Running Cloud Build with Pull Request context

When using Cloud Build pull request triggers, especially when the trigger is to run tests, you’ll traditionally be running your “run my unit tests please” command which will run every test across your entire repo.

But in cases where that takes a long time, it might be useful to only run tests for pull requests across the code that’s been changed.

You might be familiar with using a test suite that runs tests for the file you’re changing when you’re developing locally, so for sufficiently complex repos, it might be useful to replicate this in CI.

When Cloud Build starts, it will fetch a shallow clone of your repo. This is greatly advantagous for complex repos with long histories, but it means that you don’t have the detail of seeing what the current diff is. (For git clone --depth 1, the git diff is the entire repo has been added under the most recent commit).

There are ways around this, however. Cloud Build provides substitution variables for the base branch (which will return main, latest, or whatever you’ve configured as your default branch), and the head branch (the branch of the pull request). Using these two values, you can ask the cloned git repo to tell you the sum total of the changes from this pull request (the same view you’d get on the “Files changed” tab in GitHub).

The git commands to do this are:

git fetch --unshallow
- fetches all of the information
git diff origin/${_BASE_BRANCH} --name-only
- gives the names of the files that have been changed between the base branch and the (implied) current branch.

(Update 2023-10-17: A previous version of the blog psot used origin/${_BASE_BRANCH}..origin/${_HEAD_BRANCH}, which won’t work for forks. H/T to Roger for the fix!)

From there, you can do your own logic to work out which tests need to be run.

As an example, I have a repo full of folders, each of which have their own tests, and I’m using pytest, which without any other arguments will run every test_*.py file, even in nested directories.

However, I can parse the output from git to work out which folders have had changes, and tell pytest to only run test in the folders which have been changed. In my case, I want to run tests in the entire folder if anything within that top level folder has changed.

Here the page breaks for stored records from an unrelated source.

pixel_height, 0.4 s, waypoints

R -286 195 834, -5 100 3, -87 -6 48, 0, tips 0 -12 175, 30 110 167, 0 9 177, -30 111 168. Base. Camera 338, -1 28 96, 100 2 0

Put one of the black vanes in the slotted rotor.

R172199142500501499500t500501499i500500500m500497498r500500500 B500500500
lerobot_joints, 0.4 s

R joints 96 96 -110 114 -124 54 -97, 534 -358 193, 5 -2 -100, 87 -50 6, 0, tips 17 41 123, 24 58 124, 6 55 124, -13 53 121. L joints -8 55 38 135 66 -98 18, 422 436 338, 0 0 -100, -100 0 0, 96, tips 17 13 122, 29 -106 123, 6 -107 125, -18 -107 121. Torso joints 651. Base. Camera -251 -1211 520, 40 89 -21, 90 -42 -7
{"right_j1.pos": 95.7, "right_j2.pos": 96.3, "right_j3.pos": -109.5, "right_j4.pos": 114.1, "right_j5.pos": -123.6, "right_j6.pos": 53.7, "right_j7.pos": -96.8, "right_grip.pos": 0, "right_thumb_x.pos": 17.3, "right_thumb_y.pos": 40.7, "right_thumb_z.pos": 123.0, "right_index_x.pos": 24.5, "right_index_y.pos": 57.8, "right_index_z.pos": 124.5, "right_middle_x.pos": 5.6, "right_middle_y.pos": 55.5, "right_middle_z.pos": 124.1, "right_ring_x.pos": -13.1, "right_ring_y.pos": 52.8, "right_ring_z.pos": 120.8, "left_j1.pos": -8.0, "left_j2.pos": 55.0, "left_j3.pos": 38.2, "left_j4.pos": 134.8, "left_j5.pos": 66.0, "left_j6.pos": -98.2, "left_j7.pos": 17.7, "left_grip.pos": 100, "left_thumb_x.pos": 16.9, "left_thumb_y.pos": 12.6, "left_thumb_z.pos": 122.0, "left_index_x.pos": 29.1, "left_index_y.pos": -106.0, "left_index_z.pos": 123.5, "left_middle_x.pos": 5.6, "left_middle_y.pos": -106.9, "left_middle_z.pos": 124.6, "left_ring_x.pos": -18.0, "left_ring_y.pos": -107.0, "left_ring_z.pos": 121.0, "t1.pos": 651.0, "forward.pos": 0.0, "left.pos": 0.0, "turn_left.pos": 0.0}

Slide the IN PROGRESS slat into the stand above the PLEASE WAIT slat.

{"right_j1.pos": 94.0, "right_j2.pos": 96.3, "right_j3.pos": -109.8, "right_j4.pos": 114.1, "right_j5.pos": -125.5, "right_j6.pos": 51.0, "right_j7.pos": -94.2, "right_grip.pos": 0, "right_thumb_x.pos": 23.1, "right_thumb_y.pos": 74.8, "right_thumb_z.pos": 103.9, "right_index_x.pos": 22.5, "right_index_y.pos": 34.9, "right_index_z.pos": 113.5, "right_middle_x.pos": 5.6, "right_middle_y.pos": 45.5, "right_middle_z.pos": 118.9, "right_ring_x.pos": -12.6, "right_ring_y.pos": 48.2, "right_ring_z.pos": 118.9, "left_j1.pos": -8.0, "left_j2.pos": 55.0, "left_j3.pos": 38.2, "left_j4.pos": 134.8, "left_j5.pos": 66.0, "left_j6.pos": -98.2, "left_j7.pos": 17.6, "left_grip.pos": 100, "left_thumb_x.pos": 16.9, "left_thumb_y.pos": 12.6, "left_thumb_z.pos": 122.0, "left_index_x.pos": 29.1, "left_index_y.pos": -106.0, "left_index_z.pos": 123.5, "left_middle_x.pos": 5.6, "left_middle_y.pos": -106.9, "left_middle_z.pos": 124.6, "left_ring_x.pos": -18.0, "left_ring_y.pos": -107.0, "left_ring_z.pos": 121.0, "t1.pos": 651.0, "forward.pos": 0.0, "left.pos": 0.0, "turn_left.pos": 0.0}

To do this in Cloud Build, I would setup something like the following:

steps:
  - id: retrieve delta
    name: gcr.io/cloud-builders/git
    entrypoint: bash
    args: 
      - -c
      - | 
        set -e
        git fetch --unshallow
        
        # get the changed files
        git diff origin/${_BASE_BRANCH} --name-only > _changed_files
        
        # parse out the folders that have changed
        cat _changed_files  | grep '/' | cut -d '/' -f1 | sort | uniq | tr '\n' ' ' > _changed_folders

        echo "Change files:" && cat _changed_files
        echo "Change folders:" && cat _changed_folders
        echo "EOF"
  
  - id: pytest
    name: python:slim
    script: |
      #!/bin/bash
      pip install -r requirements.txt -U pip
      pytest $(cat _changed_folders)

For example, the resulting pytest command for a pull request that changes and db/src/mydb.py would be pytest db, running on my database unit tests. The integration tests tests in app/ won’t run, which could save hours of CI time.

In this example, I’m passing data between build steps, and making use of the git cloud builder, a container with git already installed and ready to go. I’m opting to use legacy inline scripting as opposed to the script field, because I have to rely on a number of environment variables. I could explicitly declare these, but the code is shorter without it. (I don’t need any variables in the pytest step, so I’m using the script field here.)

You could extend this example by checking if there are any changes that should fire playwright tests, or indeed run all tests if the cloudbuild.yaml file itself is updated.

Using a setup like this will mean you are potentially (and intentionally) skipping tests in pull requests, so it should be combined with scheduled builds to run all the tests nightly or weekly, which can take as long as you want (as long as your tests don’t take as long as the time between tests! Having nightly tests that take more than 24 hours is a horror story for another time.)